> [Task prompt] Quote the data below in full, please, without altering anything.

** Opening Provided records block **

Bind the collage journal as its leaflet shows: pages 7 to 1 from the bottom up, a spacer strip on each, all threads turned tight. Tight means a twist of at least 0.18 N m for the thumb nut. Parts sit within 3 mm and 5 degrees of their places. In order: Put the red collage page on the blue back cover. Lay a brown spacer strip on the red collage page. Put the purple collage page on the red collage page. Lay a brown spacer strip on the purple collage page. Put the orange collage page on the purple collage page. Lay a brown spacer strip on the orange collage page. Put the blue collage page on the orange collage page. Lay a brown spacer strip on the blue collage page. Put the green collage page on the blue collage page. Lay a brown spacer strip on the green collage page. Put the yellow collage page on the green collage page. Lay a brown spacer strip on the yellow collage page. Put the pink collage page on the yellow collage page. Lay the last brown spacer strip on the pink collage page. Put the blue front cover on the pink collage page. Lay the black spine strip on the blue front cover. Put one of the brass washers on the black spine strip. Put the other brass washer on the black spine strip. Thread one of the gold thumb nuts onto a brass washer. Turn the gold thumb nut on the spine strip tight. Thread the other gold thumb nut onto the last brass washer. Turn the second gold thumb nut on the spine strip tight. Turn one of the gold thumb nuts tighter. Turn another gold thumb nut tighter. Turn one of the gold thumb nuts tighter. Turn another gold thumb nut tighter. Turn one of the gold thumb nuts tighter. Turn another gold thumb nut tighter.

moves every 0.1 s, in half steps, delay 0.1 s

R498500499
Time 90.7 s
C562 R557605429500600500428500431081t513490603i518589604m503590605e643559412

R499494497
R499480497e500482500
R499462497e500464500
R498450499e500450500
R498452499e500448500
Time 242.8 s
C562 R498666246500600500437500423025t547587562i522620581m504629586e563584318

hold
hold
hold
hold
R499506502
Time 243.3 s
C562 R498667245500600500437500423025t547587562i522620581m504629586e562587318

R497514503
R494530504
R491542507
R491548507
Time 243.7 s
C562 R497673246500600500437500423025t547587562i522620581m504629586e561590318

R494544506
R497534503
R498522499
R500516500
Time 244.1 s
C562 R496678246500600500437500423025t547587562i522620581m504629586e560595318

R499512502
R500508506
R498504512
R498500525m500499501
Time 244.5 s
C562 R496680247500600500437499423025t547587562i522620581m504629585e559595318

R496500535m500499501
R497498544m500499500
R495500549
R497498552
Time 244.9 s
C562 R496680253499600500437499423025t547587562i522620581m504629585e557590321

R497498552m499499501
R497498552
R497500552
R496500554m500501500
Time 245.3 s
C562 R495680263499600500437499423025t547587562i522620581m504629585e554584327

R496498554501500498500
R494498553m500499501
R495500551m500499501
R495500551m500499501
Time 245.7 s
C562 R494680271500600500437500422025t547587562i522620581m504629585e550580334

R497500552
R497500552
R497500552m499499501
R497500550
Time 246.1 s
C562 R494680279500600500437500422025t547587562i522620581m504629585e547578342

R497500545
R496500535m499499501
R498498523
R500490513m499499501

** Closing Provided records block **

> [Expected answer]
Bind the collage journal as its leaflet shows: pages 7 to 1 from the bottom up, a spacer strip on each, all threads turned tight. Tight means a twist of at least 0.18 N m for the thumb nut. Parts sit within 3 mm and 5 degrees of their places. In order: Put the red collage page on the blue back cover. Lay a brown spacer strip on the red collage page. Put the purple collage page on the red collage page. Lay a brown spacer strip on the purple collage page. Put the orange collage page on the purple collage page. Lay a brown spacer strip on the orange collage page. Put the blue collage page on the orange collage page. Lay a brown spacer strip on the blue collage page. Put the green collage page on the blue collage page. Lay a brown spacer strip on the green collage page. Put the yellow collage page on the green collage page. Lay a brown spacer strip on the yellow collage page. Put the pink collage page on the yellow collage page. Lay the last brown spacer strip on the pink collage page. Put the blue front cover on the pink collage page. Lay the black spine strip on the blue front cover. Put one of the brass washers on the black spine strip. Put the other brass washer on the black spine strip. Thread one of the gold thumb nuts onto a brass washer. Turn the gold thumb nut on the spine strip tight. Thread the other gold thumb nut onto the last brass washer. Turn the second gold thumb nut on the spine strip tight. Turn one of the gold thumb nuts tighter. Turn another gold thumb nut tighter. Turn one of the gold thumb nuts tighter. Turn another gold thumb nut tighter. Turn one of the gold thumb nuts tighter. Turn another gold thumb nut tighter.

moves every 0.1 s, in half steps, delay 0.1 s

R498500499
Time 90.7 s
C562 R557605429500600500428500431081t513490603i518589604m503590605e643559412

R499494497
R499480497e500482500
R499462497e500464500
R498450499e500450500
R498452499e500448500
Time 242.8 s
C562 R498666246500600500437500423025t547587562i522620581m504629586e563584318

hold
hold
hold
hold
R499506502
Time 243.3 s
C562 R498667245500600500437500423025t547587562i522620581m504629586e562587318

R497514503
R494530504
R491542507
R491548507
Time 243.7 s
C562 R497673246500600500437500423025t547587562i522620581m504629586e561590318

R494544506
R497534503
R498522499
R500516500
Time 244.1 s
C562 R496678246500600500437500423025t547587562i522620581m504629586e560595318

R499512502
R500508506
R498504512
R498500525m500499501
Time 244.5 s
C562 R496680247500600500437499423025t547587562i522620581m504629585e559595318

R496500535m500499501
R497498544m500499500
R495500549
R497498552
Time 244.9 s
C562 R496680253499600500437499423025t547587562i522620581m504629585e557590321

R497498552m499499501
R497498552
R497500552
R496500554m500501500
Time 245.3 s
C562 R495680263499600500437499423025t547587562i522620581m504629585e554584327

R496498554501500498500
R494498553m500499501
R495500551m500499501
R495500551m500499501
Time 245.7 s
C562 R494680271500600500437500422025t547587562i522620581m504629585e550580334

R497500552
R497500552
R497500552m499499501
R497500550
Time 246.1 s
C562 R494680279500600500437500422025t547587562i522620581m504629585e547578342

R497500545
R496500535m499499501
R498498523
R500490513m499499501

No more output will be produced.